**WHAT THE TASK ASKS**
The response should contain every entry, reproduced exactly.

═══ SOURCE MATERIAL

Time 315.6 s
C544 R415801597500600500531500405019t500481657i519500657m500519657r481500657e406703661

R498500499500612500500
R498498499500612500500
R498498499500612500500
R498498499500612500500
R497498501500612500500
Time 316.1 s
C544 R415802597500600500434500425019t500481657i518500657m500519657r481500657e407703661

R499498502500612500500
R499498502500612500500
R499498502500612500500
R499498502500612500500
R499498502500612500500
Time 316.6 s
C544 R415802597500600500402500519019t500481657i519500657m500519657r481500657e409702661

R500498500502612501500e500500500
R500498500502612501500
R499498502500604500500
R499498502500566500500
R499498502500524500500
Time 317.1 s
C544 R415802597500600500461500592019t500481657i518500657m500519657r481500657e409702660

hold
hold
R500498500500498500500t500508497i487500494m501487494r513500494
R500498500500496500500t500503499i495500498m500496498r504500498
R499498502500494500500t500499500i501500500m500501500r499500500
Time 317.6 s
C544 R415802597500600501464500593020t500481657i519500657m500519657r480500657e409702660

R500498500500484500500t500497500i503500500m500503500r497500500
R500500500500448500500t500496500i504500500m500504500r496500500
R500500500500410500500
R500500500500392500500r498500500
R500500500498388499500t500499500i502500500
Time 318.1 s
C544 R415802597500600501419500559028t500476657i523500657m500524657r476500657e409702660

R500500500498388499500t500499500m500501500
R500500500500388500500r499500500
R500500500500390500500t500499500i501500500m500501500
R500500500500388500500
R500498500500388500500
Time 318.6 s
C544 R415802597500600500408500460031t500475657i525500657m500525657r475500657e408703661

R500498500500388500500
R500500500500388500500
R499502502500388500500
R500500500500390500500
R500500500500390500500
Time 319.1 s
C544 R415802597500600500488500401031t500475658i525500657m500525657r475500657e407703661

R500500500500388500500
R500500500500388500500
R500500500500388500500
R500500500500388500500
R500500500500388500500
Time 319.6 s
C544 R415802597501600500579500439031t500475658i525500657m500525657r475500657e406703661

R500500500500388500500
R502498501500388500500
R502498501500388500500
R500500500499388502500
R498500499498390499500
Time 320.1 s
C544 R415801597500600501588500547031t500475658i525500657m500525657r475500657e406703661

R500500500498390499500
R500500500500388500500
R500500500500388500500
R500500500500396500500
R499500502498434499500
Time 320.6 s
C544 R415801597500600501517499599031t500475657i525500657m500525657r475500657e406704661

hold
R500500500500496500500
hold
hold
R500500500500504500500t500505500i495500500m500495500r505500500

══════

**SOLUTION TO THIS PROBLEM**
Time 315.6 s
C544 R415801597500600500531500405019t500481657i519500657m500519657r481500657e406703661

R498500499500612500500
R498498499500612500500
R498498499500612500500
R498498499500612500500
R497498501500612500500
Time 316.1 s
C544 R415802597500600500434500425019t500481657i518500657m500519657r481500657e407703661

R499498502500612500500
R499498502500612500500
R499498502500612500500
R499498502500612500500
R499498502500612500500
Time 316.6 s
C544 R415802597500600500402500519019t500481657i519500657m500519657r481500657e409702661

R500498500502612501500e500500500
R500498500502612501500
R499498502500604500500
R499498502500566500500
R499498502500524500500
Time 317.1 s
C544 R415802597500600500461500592019t500481657i518500657m500519657r481500657e409702660

hold
hold
R500498500500498500500t500508497i487500494m501487494r513500494
R500498500500496500500t500503499i495500498m500496498r504500498
R499498502500494500500t500499500i501500500m500501500r499500500
Time 317.6 s
C544 R415802597500600501464500593020t500481657i519500657m500519657r480500657e409702660

R500498500500484500500t500497500i503500500m500503500r497500500
R500500500500448500500t500496500i504500500m500504500r496500500
R500500500500410500500
R500500500500392500500r498500500
R500500500498388499500t500499500i502500500
Time 318.1 s
C544 R415802597500600501419500559028t500476657i523500657m500524657r476500657e409702660

R500500500498388499500t500499500m500501500
R500500500500388500500r499500500
R500500500500390500500t500499500i501500500m500501500
R500500500500388500500
R500498500500388500500
Time 318.6 s
C544 R415802597500600500408500460031t500475657i525500657m500525657r475500657e408703661

R500498500500388500500
R500500500500388500500
R499502502500388500500
R500500500500390500500
R500500500500390500500
Time 319.1 s
C544 R415802597500600500488500401031t500475658i525500657m500525657r475500657e407703661

R500500500500388500500
R500500500500388500500
R500500500500388500500
R500500500500388500500
R500500500500388500500
Time 319.6 s
C544 R415802597501600500579500439031t500475658i525500657m500525657r475500657e406703661

R500500500500388500500
R502498501500388500500
R502498501500388500500
R500500500499388502500
R498500499498390499500
Time 320.1 s
C544 R415801597500600501588500547031t500475658i525500657m500525657r475500657e406703661

R500500500498390499500
R500500500500388500500
R500500500500388500500
R500500500500396500500
R499500502498434499500
Time 320.6 s
C544 R415801597500600501517499599031t500475657i525500657m500525657r475500657e406704661

hold
R500500500500496500500
hold
hold
R500500500500504500500t500505500i495500500m500495500r505500500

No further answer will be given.